Processing Manifold-valued Data on Finite Weighted Graphs
This project aims to investigate methods to perform image processing and data analysis on manifold-valued data defined on a graph. This reaches from defining meaningful models and differential operators for data on Riemannian manifolds, to deriving numerical optimization schemes to solve the related problems, to the investigation of theoretical properties as convergence rates and upper bounds, to finally applying derived algorithms to real world applications, e.g., in medical imaging.
Homogenization in Translation invariant periodic spaces
This project aims to investigate the discretization of elliptic partial differential equations with periodic boundary conditions on anisotropic spaces of translates. Of special interest are the influence of the anisotropic sampling lattice, the choice of the translation invariant space, convergence results and the investigation of periodic wavelets.
Non-Smooth Variational Models with Second Order and Local Anisotropy Priors for Restoring Cyclic and Manifold-Valued Images
Variational methods in imaging are nowadays developing towards a quite universal and flexible tool, allowing for highly successful approaches on various imaging tasks. Many useful techniques rely on non-smooth, convex functionals. Combinations of first and second order derivatives in regularization functionals or the incorporation of anisotropies steered by the local structures of the image have led to very powerful image restoration techniques.
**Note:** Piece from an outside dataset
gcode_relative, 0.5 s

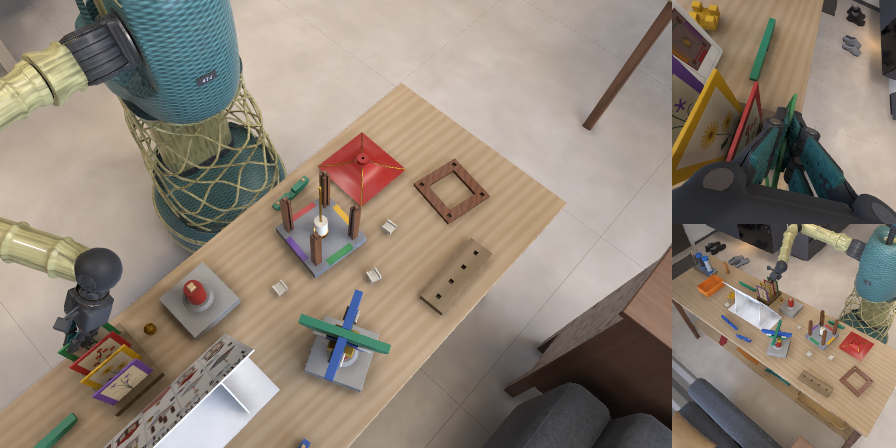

Splitting algorithms together with primal-dual optimization methods are the state-of-the-art techniques for minimizing these functionals. Their strength consists in the splitting of the original problem into a sequence of proximal mappings which can be computed efficiently.
Manifold-valued Image Restoration Toolbox
In many application data is nonlinear, i.e. restricted in a certain range and equipped with a different distance measure. For example measuring angles in InSAR imaging or when working on the phase of complex valued wavelets. Other applications include denoising in several color spaces like RGB, HSV and CB. These data live on the circle (\mathbb S^1), the sphere (\mathbb S^2) and vector spaces of combined real valued and phase valued data ((\mathbb S^1)^m\times\mathbb R^n). Furthermore, in Diffusion Tensor Imaging (DTI) every data item of an image is given by an (r\times r) symmetric positive definite matrix, i.e. from the space Sym(r). Often, all these data are obstructed by noise due to measurement or data transfer.
Multivariate Anisotropic Translation Invariant Spaces on the Torus
In my PhD thesis (PDF, 4.5 MB, in german) I investigated translation invariant spaces on anisotropic lattices, a corresponding fast Fourier transform as well as periodic wavelets and a fast wavelet transform. The corresponding wavelets are anisotropic and they are obtained by smapling smooth functions in the Fourier domain and hence have certain lkocalization properties in time. Especially a generalization of the de la Vallee Poussin mean to the anisotropic mutlivariate case is derived and their corresponding wavelets are derived.